Zynga Inc (NASDAQ:ZNGA) has been consistently declining. The stock is down 8% in the last month, 22% in the last three months, 73% in the last six months, and down 76% from its IPO last December. Well, one Board member has had enough. A trust held by Ellen Siminoff, formerly a Yahoo executive and CEO of search advertising company Efficient Frontier, along with her husband purchased 250,000 shares on October 31st at an average price of $2.22 per share. This purchase, which came in accordance with a 10b5-1 plan that the Siminoffs adopted in late August, puts considerable capital behind the thesis that Zynga has adjusted for the decline in its business and might be fairly valued for the worth of its current operations and its potential to be acquired. Insider purchases tend to be bullish signals, so we track these filings and noticed this big buy at Zynga.
However, we’re still skeptical of Zynga’s prospects. Its report for the third quarter of the year showed total revenue up 3% from the third quarter of 2011, with better numbers in advertising revenue more than offsetting a slight decline in games. Higher costs- though these included a large impairment expense related to the Draw Something acquisition and a whopping 36% increase in R&D as well- flipped the $33 million in pretax earnings in Q3 2011 to a pretax loss of $96 million last quarter (pretax earnings were about flat if those two factors are ignored). For the year, Zynga Inc has lost 22 cents per share as its large investments in R&D have yet to pay off in terms of higher revenues.
Wall Street analysts expect 2 cents per share in earnings in 2013, which of course gives Zynga Inc a very high forward P/E. Exchange records show that 12% of the shares outstanding were held short as of mid-October; our database of hedge fund filings shows that no fund or other major investor that we track owned more than $15 million in stock- a fairly low level for what are often multi-billion dollar funds- at the end of June.
In terms of online activities, including games, Zynga can be compared to Facebook Inc (NASDAQ:FB) and to Chinese online gaming company Changyou.com Limited (NASDAQ:CYOU). In our most recent analysis of Facebook, we concluded that the social network’s pricing was still high even after the decline from its IPO price; for example, it trades at 32 times forward earnings estimates. Operating income was down despite a rise in revenue (though as at Zynga, considerable investments were made in R&D). Read our discussion of Facebook. Changyou is very cheap when looking at its financial reports- the trailing P/E is only 5, and it has been experiencing growth in earnings- but as with many Chinese-based companies investors should take precautions and do considerable due diligence before buying (you don’t want to end up like John Paulson!).
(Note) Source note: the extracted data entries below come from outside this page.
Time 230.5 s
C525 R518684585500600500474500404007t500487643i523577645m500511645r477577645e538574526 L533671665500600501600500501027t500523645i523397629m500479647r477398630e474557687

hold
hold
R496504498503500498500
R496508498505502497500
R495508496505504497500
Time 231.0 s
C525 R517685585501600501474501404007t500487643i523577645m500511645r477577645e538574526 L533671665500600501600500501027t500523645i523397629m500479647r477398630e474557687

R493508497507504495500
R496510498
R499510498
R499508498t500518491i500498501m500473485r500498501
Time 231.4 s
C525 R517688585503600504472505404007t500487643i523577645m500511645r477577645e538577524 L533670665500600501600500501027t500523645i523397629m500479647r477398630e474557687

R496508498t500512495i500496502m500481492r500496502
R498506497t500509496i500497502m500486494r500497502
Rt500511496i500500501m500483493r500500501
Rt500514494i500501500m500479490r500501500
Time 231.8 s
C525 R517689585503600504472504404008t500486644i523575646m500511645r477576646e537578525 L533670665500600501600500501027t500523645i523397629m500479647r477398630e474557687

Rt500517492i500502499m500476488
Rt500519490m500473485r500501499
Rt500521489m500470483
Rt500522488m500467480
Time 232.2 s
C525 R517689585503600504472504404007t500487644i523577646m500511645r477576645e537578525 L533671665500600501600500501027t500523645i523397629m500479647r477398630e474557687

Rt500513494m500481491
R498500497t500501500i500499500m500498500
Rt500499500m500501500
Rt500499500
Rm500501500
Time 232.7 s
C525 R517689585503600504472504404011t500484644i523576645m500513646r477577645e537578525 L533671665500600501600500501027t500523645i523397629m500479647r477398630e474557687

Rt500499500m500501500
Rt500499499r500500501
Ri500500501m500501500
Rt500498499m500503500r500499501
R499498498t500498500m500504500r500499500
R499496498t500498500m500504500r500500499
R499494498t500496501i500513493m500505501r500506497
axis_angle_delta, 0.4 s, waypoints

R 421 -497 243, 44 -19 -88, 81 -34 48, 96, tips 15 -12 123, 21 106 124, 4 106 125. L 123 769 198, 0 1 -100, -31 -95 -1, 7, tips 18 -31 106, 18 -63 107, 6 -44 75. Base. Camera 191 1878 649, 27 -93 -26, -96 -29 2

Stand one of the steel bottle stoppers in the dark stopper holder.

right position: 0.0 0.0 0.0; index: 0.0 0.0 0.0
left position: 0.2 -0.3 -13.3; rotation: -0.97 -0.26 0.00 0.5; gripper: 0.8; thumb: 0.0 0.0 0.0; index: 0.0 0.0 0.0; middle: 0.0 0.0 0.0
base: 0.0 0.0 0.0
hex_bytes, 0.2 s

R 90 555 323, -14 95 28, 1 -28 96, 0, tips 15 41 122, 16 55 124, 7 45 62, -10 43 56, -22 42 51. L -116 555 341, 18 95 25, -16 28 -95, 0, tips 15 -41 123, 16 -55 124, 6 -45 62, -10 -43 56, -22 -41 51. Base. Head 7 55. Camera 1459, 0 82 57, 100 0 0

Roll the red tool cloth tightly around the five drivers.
Electronic Arts Inc. (NASDAQ:EA) and Activision Blizzard, Inc. (NASDAQ:ATVI) are two additional peers for Zynga. Neither of these companies is having a good year: their stock prices are down by double-digit percentages since a year ago, with EA’s stock falling nearly 50%. Revenue at each company was down in their most recent quarter compared to the same period in the previous year. However, the net income here is real and both EA and Activision trade at 11 times consensus earnings for 2013. We’d have to see these businesses halt their decline before trusting the Street and buying, however. See our analysis of EA and other gaming companies.
An insider purchase of over half a million dollars is not something that Zynga watchers- especially short sellers- should ignore. However, we still don’t see the company delivering earnings and its R&D investments are starting to look a little more like spending. We’d still advise against buying the stock.